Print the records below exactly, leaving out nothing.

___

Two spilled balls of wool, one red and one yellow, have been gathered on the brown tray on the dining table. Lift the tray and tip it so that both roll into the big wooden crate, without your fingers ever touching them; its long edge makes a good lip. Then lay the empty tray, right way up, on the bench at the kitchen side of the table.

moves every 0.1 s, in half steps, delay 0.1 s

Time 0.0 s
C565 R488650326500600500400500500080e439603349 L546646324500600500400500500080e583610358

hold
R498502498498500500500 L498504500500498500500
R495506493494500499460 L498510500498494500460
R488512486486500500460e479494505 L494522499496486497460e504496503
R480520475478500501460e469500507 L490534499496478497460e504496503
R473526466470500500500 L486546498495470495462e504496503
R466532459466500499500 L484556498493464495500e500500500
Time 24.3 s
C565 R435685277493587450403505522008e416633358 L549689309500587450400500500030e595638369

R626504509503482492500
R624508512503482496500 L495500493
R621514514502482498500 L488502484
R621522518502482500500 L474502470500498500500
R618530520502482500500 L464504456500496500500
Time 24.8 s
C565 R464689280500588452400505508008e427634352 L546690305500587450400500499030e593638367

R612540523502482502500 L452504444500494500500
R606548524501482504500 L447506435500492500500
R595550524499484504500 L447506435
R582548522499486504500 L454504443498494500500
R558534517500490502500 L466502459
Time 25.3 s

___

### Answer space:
Two spilled balls of wool, one red and one yellow, have been gathered on the brown tray on the dining table. Lift the tray and tip it so that both roll into the big wooden crate, without your fingers ever touching them; its long edge makes a good lip. Then lay the empty tray, right way up, on the bench at the kitchen side of the table.

moves every 0.1 s, in half steps, delay 0.1 s

Time 0.0 s
C565 R488650326500600500400500500080e439603349 L546646324500600500400500500080e583610358

hold
R498502498498500500500 L498504500500498500500
R495506493494500499460 L498510500498494500460
R488512486486500500460e479494505 L494522499496486497460e504496503
R480520475478500501460e469500507 L490534499496478497460e504496503
R473526466470500500500 L486546498495470495462e504496503
R466532459466500499500 L484556498493464495500e500500500
Time 24.3 s
C565 R435685277493587450403505522008e416633358 L549689309500587450400500500030e595638369

R626504509503482492500
R624508512503482496500 L495500493
R621514514502482498500 L488502484
R621522518502482500500 L474502470500498500500
R618530520502482500500 L464504456500496500500
Time 24.8 s
C565 R464689280500588452400505508008e427634352 L546690305500587450400500499030e593638367

R612540523502482502500 L452504444500494500500
R606548524501482504500 L447506435500492500500
R595550524499484504500 L447506435
R582548522499486504500 L454504443498494500500
R558534517500490502500 L466502459
Time 25.3 s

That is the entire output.